Self-Medication Rates Among Psychiatrists
To continue quoting from Dr. Breggin’s article: ”Psychiatrists are notorious for treating themselves with psychiatric drugs. They have them freely available and they simply don't know anything different. The odds are that Dr. Hasan was self-medicating with antidepressants and tranquilizers that were causing his increasing disinhibition, at least in his pronouncements, until his final “Allahu Akbar” before he began shooting.
“In my book 'Medication Madness,' I describe dozens of cases that I have personally evaluated involving relatively normal individuals who committed murder, mayhem and suicide while taking psychiatric drugs, especially antidepressants and tranquilizers. One of these cases involves a psychiatrist who began by self-medicating himself, then came under another psychiatrist's care who continued to give him antidepressants, until he ended up in a manic state, assaulting a helpless woman. Before being driven mad by antidepressants, he was a relatively stable and highly accomplished doctor with no special inclination toward violence. These psychiatric drugs will have an even greater triggering effect on someone like Hasan who was already ideologically and psychologically primed to explode in violence.
Failing to Identify His Dangerousness
”Dr. Bart Billings is the founder and director of the premier International Combat Stress Conference, where I made a presentation last year. Dr.
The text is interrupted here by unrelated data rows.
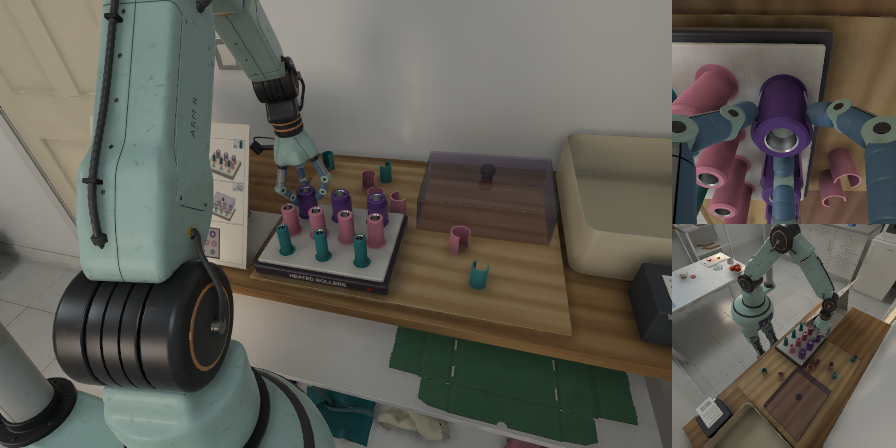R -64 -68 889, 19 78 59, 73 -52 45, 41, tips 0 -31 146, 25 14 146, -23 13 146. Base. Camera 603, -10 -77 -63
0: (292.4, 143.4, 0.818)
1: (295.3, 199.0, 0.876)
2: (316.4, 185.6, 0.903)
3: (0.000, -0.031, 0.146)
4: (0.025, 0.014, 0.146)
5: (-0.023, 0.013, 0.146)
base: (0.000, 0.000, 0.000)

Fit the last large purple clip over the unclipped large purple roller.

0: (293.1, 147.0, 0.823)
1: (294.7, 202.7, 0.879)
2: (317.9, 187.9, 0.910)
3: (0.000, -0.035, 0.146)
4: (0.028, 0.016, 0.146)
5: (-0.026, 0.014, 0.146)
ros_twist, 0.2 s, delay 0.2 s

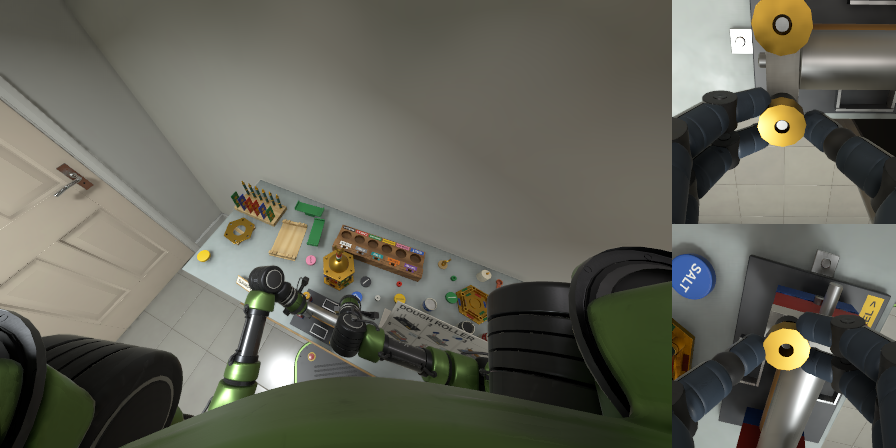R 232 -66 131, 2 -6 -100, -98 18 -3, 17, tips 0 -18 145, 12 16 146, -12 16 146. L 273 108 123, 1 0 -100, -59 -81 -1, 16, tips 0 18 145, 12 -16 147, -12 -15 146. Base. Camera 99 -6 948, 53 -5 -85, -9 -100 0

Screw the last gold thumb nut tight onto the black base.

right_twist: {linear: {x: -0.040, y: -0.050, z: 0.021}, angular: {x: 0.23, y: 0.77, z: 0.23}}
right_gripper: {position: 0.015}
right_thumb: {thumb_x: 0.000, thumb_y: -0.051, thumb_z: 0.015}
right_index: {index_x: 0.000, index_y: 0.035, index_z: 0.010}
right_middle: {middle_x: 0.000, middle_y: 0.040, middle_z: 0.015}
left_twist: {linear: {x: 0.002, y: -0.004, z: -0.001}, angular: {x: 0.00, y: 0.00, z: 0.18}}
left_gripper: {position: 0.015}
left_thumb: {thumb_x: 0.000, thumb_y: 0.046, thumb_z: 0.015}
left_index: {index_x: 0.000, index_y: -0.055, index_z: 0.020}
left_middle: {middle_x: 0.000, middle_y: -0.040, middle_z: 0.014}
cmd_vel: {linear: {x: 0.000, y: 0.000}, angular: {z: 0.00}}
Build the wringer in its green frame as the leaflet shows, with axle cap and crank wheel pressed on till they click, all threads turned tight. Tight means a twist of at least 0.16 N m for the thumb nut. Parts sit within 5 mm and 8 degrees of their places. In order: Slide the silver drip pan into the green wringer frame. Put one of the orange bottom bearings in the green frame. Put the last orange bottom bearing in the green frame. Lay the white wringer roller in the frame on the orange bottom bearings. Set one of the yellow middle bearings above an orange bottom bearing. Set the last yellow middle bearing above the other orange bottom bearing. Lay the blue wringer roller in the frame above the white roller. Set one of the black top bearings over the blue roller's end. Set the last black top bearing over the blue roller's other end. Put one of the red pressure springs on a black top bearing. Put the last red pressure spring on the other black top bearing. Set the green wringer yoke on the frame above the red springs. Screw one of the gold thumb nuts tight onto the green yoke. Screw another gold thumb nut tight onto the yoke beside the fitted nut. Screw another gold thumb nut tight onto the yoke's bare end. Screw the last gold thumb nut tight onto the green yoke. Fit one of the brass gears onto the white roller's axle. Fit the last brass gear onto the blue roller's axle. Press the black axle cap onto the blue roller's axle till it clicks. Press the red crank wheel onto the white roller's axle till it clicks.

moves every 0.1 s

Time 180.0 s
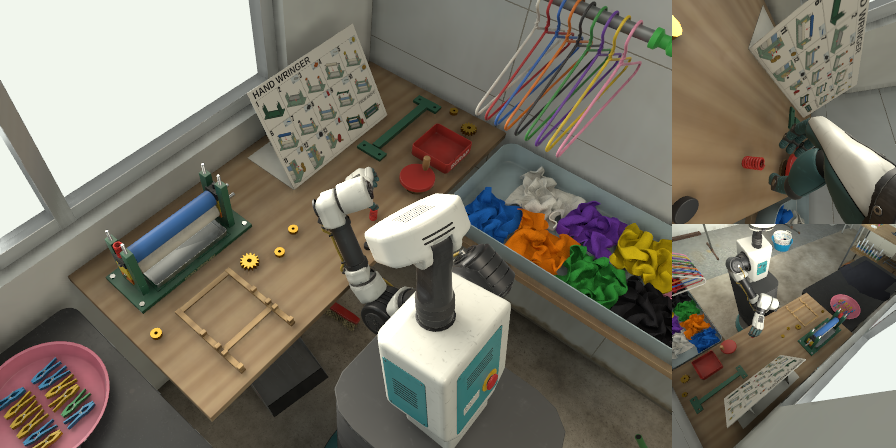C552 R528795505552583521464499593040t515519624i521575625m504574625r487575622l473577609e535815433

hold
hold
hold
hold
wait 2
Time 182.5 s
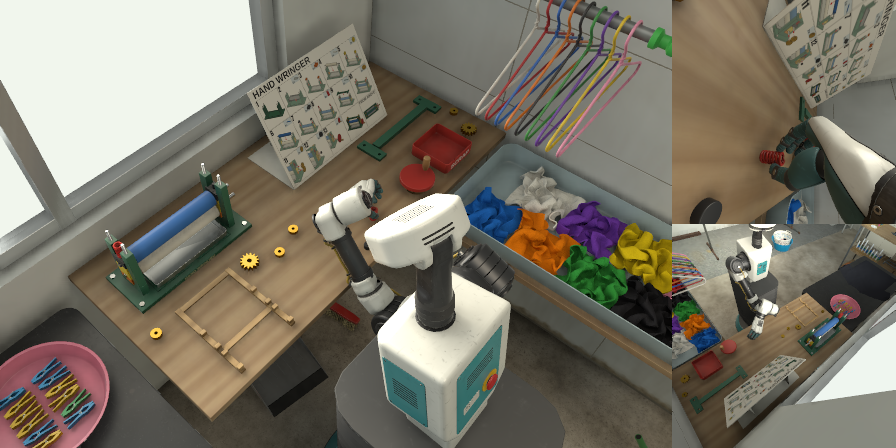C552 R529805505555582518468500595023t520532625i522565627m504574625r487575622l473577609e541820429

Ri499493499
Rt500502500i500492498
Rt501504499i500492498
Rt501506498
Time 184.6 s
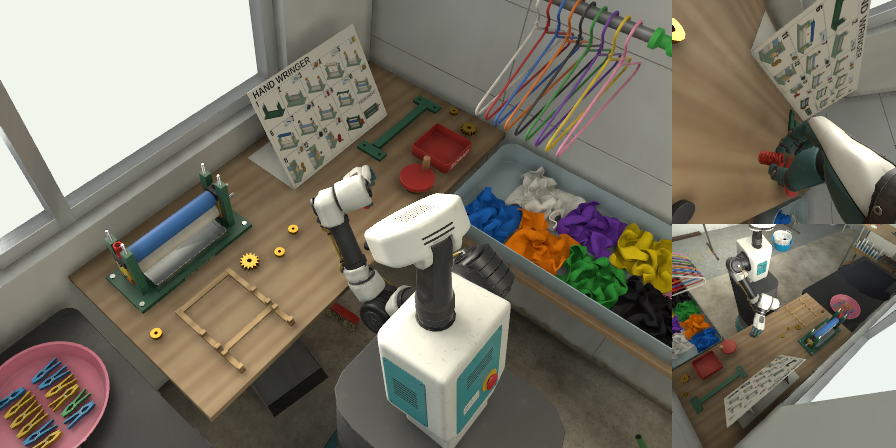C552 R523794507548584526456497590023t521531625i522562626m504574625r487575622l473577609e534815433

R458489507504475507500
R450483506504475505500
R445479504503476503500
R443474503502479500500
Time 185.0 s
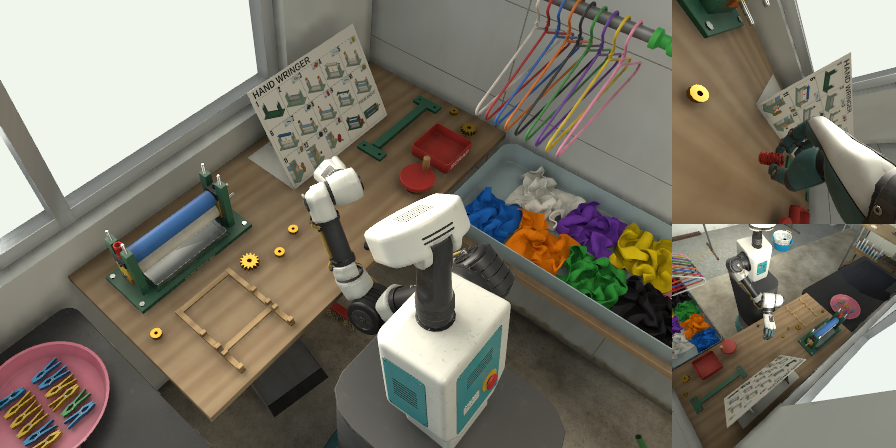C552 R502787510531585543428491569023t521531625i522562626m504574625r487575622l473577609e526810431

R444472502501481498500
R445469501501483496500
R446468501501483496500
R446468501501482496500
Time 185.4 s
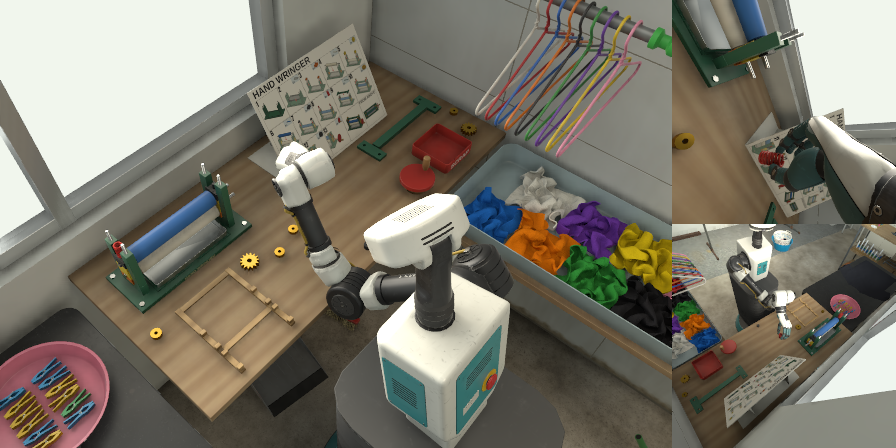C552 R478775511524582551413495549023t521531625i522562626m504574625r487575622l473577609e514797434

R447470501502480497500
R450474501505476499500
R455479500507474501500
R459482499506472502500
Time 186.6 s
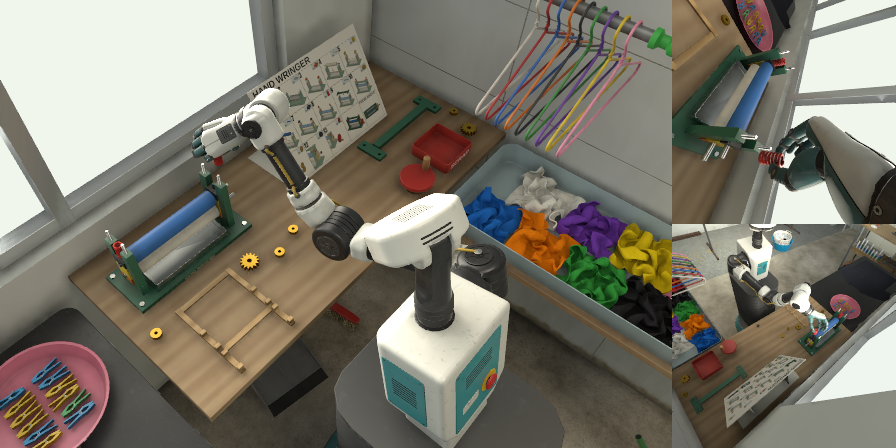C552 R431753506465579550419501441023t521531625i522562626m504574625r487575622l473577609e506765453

Billings, a retired colonel, is not surprised that Hasan's psychiatric colleagues failed to realize how crazy and ideologically menacing he had become. Dr. Billings confirms that army psychiatrists are nothing more than pill pushers who have no idea how to evaluate anyone's mental condition. He also agrees that it's criminal to prescribe psychiatric drugs to active duty soldiers, increasing the risk that they will break under stress and lose their self-control.
“It's time for the army to reject the false promises and damaging effects of modern psychiatry, and to focus on psychological, educational and moral approaches that genuinely help soldiers to prepare for and to overcome the effects of combat stress.”
Dr. Hasan’s case is a good example of murder/suicide. His behaviors in the days leading up to the event were compatible with suicidal intentions. He was emptying out his apartment, giving away his possessions and saying goodbye to friends and acquaintances, even though his date of deployment was days away. He knew he wasn’t coming back from his planned deed.
Even though his brain was not operating rationally, he knew that he would not get away with the murderous acts without getting shot, probably fatally. The phenomenon known as “suicide by cop” probably applies in this case. When humiliated, angry, hopeless and often suicidal men decide that they need to get revenge against a person, a group or a culture that has been tormenting them unjustly, they often want to go out in a “blaze of glory”, taking as many of their perceived tormentors as possible along with them. Ending their hopeless and despairing lives that way will ensure that they will be remembered as someone that wasn’t a nobody and wasn’t somebody deserving of disrespect and scorn.
Powerful forces will be operating behind the scenes at Fort Hood. Secrecy will prevail. There will be attempts to suppress important information about any drug use by Hasan or about the suicidality-inducing drugs he prescribed to his already psychologically-wounded soldiers. It is possible that the medical records will be sealed, claiming privacy concerns, as in the case of Columbine co-shooter Dylan Klebold. We need to demand a thorough, transparent investigation of all factors, especially those factors that may not be appreciated by the groups that would prefer a cover-up. The victims, both current and future ones, have a right to know the whole truth, if for no other reason than for society to be able to plan effective preventive strategies for the future.